Eli Reed was born in the US and studied pictorial illustration at the Newark School of Fine and Industrial Arts, graduating in 1969. In 1982 he was a Nieman Fellow at Harvard University. At Harvard's Kennedy School of Government, he studied political science, urban affairs, and the prospects for peace in Central America.
Reed began photographing as a freelancer in 1970. His work from El Salvador, Guatemala and other Central American countries attracted the attention of Magnum in 1982. He was nominated to the agency the following summer, and became a full member in 1988.
In the same year Reed photographed the effects of poverty on America's children for a film documentary called Poorest in the Land of Plenty, narrated by Maya Angelou. He went on to work as a stills and specials photographer for major motion pictures. His video documentary Getting Out was shown at the New York Film Festival in 1993 and honored by the 1996 Black Film-makers Hall of Fame International Film and Video Competition in the documentary category.

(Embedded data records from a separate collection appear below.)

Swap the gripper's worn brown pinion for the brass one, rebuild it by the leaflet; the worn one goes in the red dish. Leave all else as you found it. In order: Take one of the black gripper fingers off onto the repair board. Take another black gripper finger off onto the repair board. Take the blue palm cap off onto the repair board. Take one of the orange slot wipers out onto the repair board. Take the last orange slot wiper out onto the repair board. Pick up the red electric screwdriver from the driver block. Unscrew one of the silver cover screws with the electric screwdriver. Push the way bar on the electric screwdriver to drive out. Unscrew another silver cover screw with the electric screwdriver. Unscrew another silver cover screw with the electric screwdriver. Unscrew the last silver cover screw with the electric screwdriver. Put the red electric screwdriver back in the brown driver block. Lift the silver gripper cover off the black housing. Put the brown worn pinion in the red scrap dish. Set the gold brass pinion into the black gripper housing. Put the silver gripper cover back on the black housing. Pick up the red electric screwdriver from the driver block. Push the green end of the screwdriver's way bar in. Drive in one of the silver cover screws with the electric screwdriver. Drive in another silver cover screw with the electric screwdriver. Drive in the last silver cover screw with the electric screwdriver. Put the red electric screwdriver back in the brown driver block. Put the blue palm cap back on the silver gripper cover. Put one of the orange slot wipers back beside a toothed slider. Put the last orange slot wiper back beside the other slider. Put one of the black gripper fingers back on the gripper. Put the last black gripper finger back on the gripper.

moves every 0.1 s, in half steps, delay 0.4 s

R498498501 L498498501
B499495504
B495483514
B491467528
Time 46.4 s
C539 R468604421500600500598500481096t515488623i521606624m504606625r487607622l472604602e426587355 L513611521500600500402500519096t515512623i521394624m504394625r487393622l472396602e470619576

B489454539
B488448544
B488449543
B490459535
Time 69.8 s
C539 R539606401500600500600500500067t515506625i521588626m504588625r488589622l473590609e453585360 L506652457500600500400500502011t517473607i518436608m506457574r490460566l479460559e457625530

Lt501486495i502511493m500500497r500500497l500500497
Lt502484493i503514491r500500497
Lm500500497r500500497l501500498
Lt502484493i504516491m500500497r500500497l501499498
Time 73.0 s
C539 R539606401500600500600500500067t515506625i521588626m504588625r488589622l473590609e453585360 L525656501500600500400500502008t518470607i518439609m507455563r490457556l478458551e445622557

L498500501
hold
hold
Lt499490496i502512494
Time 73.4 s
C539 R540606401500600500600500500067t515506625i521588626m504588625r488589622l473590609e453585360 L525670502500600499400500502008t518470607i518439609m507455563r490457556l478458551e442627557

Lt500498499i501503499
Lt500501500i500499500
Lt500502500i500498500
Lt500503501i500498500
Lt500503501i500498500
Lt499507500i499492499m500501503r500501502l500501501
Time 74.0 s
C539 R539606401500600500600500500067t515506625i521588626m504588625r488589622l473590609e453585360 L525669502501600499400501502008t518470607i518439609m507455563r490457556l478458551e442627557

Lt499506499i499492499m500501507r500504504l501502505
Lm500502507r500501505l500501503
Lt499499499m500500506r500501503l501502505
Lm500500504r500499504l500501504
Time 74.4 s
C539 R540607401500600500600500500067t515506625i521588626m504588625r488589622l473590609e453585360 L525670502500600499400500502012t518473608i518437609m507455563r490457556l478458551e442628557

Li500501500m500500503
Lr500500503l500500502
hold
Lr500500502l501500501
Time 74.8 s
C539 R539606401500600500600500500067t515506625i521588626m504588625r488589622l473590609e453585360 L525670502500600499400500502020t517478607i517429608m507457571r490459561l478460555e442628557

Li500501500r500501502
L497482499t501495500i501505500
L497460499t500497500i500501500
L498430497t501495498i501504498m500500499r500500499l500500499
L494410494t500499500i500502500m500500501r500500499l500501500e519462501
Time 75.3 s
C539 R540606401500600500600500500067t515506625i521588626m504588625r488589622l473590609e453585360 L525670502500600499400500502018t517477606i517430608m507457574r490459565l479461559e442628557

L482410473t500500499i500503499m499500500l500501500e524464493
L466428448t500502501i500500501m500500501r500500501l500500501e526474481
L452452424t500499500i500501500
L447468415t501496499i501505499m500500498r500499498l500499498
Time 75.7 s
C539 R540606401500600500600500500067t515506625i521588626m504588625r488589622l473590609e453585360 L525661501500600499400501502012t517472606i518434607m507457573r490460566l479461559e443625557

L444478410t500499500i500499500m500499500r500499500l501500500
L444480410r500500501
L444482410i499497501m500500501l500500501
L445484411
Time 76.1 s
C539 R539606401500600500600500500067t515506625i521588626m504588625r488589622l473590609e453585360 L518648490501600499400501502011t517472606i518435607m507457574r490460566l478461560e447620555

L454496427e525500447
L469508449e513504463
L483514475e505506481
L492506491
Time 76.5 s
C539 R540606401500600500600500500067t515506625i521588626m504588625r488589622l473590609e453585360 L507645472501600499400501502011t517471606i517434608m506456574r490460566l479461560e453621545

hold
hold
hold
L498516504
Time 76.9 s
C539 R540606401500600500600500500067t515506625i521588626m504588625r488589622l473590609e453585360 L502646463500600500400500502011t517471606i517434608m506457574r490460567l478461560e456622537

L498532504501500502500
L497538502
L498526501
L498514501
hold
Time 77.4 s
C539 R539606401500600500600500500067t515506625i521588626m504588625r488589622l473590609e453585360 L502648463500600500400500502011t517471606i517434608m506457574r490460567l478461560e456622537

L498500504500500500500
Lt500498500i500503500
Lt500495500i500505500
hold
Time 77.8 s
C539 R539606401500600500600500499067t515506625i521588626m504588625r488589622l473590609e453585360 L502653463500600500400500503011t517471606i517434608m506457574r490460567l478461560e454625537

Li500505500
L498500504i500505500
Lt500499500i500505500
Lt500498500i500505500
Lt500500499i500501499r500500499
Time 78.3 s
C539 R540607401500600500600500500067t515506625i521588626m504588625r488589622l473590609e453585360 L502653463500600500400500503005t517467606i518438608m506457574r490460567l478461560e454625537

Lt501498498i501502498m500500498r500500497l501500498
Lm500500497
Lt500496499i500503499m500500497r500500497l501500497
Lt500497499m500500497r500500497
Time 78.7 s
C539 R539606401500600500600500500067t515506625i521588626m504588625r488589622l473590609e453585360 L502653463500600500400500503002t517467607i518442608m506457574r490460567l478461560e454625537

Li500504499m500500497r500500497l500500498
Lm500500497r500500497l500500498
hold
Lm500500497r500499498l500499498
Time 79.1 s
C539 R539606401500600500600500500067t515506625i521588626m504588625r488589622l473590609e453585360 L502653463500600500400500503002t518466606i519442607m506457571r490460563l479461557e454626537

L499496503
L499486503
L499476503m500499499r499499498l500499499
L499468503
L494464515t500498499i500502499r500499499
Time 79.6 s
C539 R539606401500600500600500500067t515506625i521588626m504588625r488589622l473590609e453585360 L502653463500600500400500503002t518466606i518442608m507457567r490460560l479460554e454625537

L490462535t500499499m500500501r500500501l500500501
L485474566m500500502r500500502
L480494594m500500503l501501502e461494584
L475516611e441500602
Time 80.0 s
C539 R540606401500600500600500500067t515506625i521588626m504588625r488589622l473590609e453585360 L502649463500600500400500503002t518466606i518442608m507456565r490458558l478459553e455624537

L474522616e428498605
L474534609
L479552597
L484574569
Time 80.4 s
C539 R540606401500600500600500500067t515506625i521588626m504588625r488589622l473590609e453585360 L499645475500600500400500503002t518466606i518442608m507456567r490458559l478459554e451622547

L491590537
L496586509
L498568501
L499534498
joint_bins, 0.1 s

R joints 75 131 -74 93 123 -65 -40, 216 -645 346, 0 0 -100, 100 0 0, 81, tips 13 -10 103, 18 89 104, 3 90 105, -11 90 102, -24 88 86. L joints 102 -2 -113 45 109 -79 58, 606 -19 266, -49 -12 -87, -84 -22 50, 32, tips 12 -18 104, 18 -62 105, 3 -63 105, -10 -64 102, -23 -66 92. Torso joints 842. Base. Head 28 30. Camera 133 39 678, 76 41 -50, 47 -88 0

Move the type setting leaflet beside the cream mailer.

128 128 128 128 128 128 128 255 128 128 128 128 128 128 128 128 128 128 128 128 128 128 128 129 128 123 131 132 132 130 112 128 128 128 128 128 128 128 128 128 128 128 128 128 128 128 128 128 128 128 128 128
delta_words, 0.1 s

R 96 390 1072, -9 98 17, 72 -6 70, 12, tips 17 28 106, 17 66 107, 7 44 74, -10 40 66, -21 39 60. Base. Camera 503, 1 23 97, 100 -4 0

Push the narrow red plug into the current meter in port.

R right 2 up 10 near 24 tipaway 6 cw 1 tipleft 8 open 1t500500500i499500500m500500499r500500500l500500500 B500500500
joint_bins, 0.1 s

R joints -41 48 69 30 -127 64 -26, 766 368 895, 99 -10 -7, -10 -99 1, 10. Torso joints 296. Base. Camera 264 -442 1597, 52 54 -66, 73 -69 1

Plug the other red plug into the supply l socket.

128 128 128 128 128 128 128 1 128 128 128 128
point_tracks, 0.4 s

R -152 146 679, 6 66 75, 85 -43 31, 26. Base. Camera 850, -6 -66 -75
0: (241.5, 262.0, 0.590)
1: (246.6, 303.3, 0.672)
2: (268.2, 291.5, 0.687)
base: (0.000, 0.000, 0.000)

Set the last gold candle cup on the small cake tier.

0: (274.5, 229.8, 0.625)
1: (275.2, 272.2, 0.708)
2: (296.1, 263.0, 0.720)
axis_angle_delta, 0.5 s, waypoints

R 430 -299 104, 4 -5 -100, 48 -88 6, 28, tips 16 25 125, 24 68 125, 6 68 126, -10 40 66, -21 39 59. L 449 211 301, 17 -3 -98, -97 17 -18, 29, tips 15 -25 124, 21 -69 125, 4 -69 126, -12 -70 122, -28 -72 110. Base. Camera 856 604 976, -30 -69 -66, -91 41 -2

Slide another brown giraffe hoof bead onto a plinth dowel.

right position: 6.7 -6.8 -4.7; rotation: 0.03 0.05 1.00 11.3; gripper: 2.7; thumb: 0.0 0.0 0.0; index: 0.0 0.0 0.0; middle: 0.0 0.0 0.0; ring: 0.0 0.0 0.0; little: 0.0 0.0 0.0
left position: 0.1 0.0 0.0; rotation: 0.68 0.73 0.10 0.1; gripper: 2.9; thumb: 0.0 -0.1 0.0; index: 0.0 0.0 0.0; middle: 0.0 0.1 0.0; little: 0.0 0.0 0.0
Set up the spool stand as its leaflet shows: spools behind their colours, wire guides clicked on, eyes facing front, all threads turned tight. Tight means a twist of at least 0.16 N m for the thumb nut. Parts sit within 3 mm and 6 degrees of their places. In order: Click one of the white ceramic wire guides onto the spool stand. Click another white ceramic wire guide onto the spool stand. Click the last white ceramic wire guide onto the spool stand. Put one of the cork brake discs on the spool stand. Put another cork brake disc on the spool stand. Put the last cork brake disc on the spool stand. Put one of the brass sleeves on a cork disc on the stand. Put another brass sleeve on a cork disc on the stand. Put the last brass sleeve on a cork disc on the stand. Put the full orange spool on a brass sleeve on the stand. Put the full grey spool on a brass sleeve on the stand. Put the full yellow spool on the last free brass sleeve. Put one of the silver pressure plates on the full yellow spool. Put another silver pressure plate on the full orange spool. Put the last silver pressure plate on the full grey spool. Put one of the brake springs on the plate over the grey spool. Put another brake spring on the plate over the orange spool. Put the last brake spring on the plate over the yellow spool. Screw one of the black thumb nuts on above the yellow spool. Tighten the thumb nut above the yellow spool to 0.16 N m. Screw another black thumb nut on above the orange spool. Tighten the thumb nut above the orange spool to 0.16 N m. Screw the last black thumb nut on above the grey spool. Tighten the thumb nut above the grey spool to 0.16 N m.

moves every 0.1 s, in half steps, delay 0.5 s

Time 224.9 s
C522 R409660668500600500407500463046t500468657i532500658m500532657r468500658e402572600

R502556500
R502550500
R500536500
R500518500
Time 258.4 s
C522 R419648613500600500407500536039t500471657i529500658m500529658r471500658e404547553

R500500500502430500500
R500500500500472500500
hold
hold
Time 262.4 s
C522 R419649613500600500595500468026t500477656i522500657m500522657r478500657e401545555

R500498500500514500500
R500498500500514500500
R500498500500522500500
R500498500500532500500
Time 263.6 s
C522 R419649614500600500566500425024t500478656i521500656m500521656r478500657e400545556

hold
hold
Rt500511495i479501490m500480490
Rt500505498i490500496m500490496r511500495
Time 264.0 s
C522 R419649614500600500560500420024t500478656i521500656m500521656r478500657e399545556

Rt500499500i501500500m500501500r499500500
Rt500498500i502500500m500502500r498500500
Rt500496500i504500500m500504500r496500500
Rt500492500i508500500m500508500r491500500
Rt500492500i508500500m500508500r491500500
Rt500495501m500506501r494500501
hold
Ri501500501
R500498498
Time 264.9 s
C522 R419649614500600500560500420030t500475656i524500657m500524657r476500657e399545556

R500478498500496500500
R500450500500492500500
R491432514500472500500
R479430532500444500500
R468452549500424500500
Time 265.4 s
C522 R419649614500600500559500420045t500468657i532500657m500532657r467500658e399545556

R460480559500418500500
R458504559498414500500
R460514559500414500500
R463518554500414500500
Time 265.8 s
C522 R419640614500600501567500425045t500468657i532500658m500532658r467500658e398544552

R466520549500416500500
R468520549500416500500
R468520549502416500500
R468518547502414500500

Reed's special reports include a long-term study on Beirut (1983-87), which became his first, highly acclaimed book Beirut, City of Regrets, the ousting of Baby Doc Duvalier in Haiti (1986), US military action in Panama (1989), the Walled City in Hong Kong and, perhaps most notably, his documentation of African-American experience over more than twenty years. Spanning the 1970s through the end of the 1990s, his book Black in America includes images from the Crown Heights riots and the Million Man March.
Reed has lectured and taught at the International Center of Photography, Columbia University, New York University, and Harvard University. He currently works as Clinical Professor of Photojournalism at the University of Texas in Austin.